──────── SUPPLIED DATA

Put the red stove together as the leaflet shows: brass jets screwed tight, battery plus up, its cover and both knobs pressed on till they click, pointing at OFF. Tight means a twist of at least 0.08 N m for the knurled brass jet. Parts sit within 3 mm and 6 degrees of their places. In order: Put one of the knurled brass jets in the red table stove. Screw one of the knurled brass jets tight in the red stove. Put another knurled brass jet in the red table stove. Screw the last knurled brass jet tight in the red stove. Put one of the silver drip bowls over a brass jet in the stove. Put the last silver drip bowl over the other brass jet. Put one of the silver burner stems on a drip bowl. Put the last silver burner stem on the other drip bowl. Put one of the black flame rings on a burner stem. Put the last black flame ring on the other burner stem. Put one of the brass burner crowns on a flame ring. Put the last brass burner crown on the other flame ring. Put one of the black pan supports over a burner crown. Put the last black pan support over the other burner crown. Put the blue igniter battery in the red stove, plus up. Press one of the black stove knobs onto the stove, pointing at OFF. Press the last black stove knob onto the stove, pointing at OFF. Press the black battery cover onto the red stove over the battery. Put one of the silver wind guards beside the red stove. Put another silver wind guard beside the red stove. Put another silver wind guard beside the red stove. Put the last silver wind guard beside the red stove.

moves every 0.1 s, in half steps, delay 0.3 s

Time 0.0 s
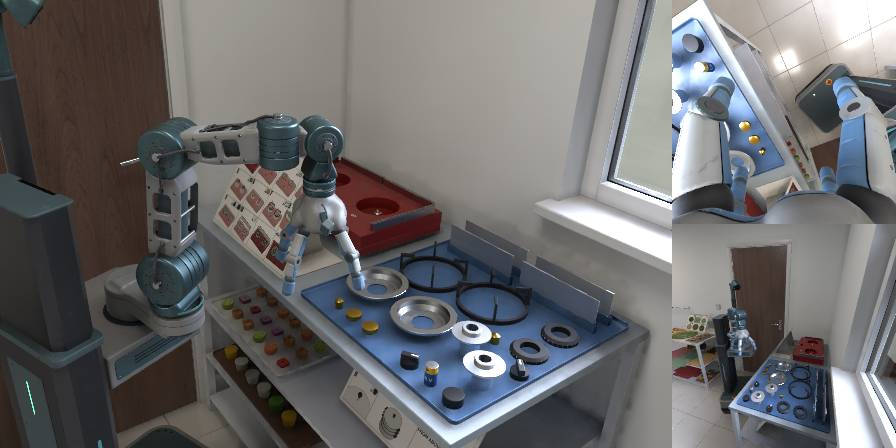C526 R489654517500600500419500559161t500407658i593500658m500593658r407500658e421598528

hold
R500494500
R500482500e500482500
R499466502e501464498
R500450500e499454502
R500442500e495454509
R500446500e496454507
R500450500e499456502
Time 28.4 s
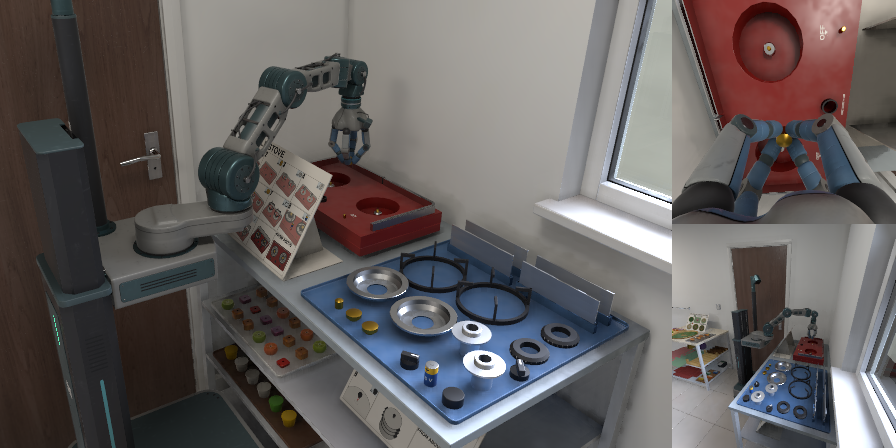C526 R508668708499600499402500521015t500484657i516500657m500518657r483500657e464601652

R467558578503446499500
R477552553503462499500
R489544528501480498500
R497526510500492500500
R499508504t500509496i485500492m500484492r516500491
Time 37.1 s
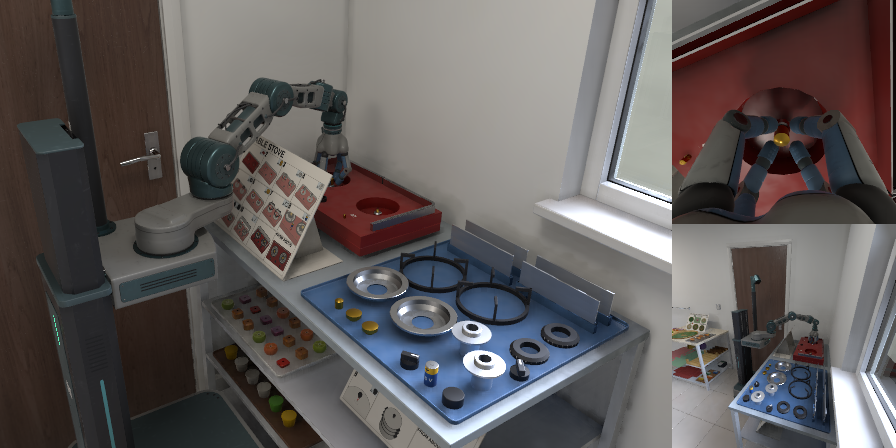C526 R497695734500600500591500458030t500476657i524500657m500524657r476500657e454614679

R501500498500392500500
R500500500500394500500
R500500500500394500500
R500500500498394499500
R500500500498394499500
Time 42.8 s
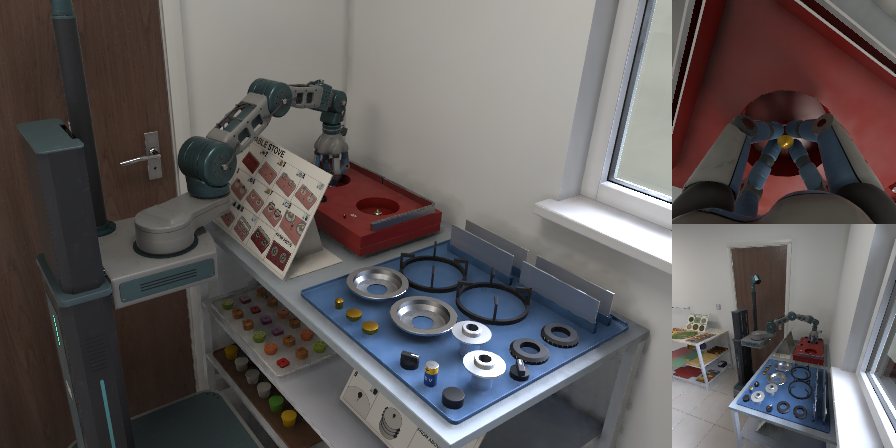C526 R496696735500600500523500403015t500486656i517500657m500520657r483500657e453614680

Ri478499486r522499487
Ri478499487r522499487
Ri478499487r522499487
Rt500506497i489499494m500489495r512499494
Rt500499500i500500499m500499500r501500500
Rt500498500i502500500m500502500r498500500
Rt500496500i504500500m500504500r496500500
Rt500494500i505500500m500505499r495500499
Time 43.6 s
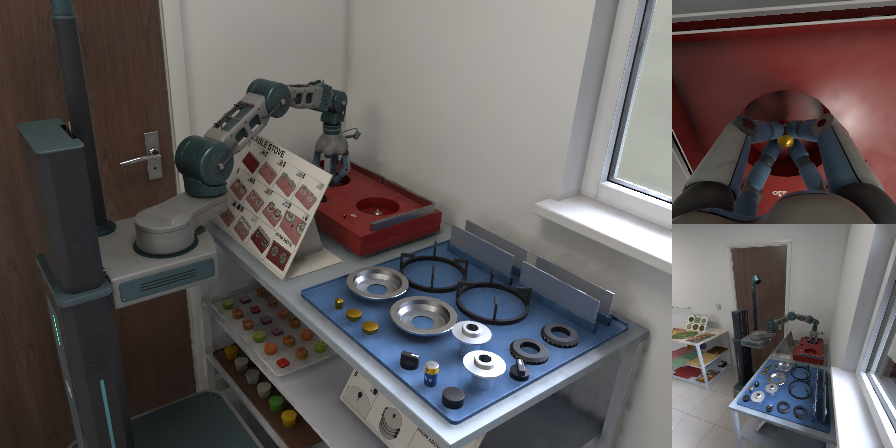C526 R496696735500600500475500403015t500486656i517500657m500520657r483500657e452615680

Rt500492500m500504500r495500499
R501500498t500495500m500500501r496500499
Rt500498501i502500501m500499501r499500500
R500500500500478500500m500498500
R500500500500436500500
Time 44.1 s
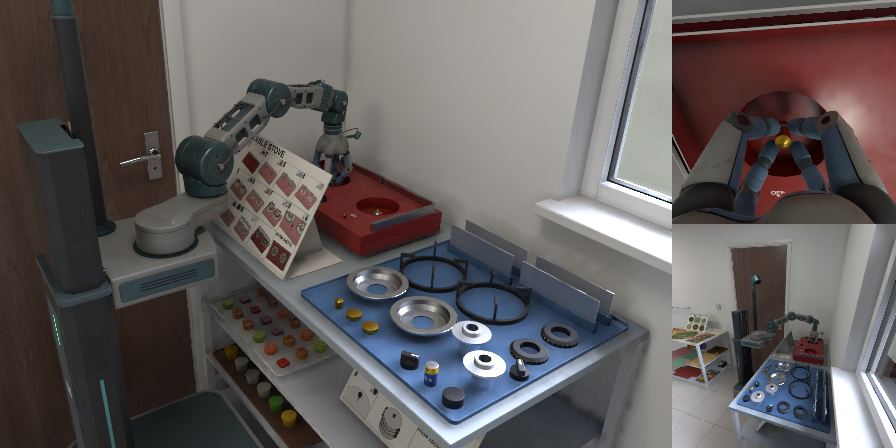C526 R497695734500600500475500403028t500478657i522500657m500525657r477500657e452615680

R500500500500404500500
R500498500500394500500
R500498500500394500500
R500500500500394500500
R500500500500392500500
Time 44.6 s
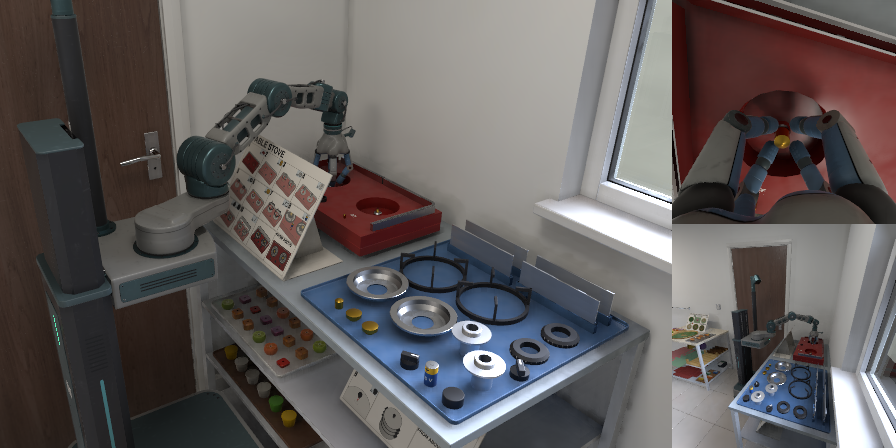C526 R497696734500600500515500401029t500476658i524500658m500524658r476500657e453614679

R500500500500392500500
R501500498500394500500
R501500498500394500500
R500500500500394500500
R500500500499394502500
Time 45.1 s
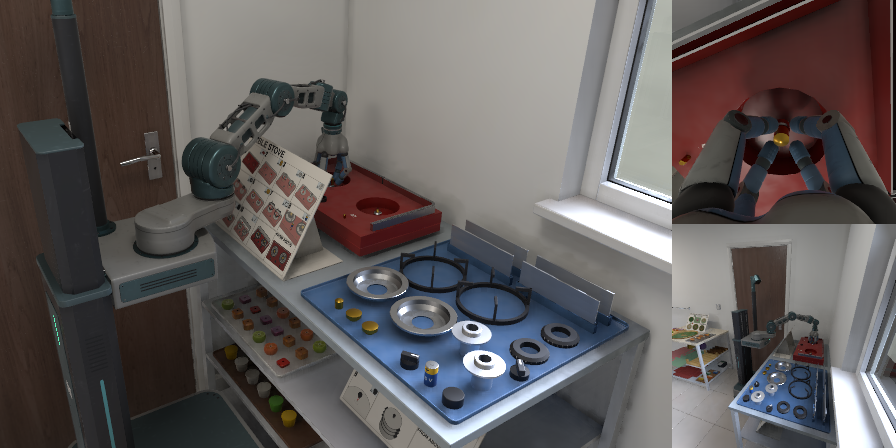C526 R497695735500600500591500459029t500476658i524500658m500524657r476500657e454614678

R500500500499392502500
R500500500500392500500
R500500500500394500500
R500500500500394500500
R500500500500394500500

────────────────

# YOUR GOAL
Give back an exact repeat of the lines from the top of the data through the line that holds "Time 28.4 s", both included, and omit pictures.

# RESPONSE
Put the red stove together as the leaflet shows: brass jets screwed tight, battery plus up, its cover and both knobs pressed on till they click, pointing at OFF. Tight means a twist of at least 0.08 N m for the knurled brass jet. Parts sit within 3 mm and 6 degrees of their places. In order: Put one of the knurled brass jets in the red table stove. Screw one of the knurled brass jets tight in the red stove. Put another knurled brass jet in the red table stove. Screw the last knurled brass jet tight in the red stove. Put one of the silver drip bowls over a brass jet in the stove. Put the last silver drip bowl over the other brass jet. Put one of the silver burner stems on a drip bowl. Put the last silver burner stem on the other drip bowl. Put one of the black flame rings on a burner stem. Put the last black flame ring on the other burner stem. Put one of the brass burner crowns on a flame ring. Put the last brass burner crown on the other flame ring. Put one of the black pan supports over a burner crown. Put the last black pan support over the other burner crown. Put the blue igniter battery in the red stove, plus up. Press one of the black stove knobs onto the stove, pointing at OFF. Press the last black stove knob onto the stove, pointing at OFF. Press the black battery cover onto the red stove over the battery. Put one of the silver wind guards beside the red stove. Put another silver wind guard beside the red stove. Put another silver wind guard beside the red stove. Put the last silver wind guard beside the red stove.

moves every 0.1 s, in half steps, delay 0.3 s

Time 0.0 s
C526 R489654517500600500419500559161t500407658i593500658m500593658r407500658e421598528

hold
R500494500
R500482500e500482500
R499466502e501464498
R500450500e499454502
R500442500e495454509
R500446500e496454507
R500450500e499456502
Time 28.4 s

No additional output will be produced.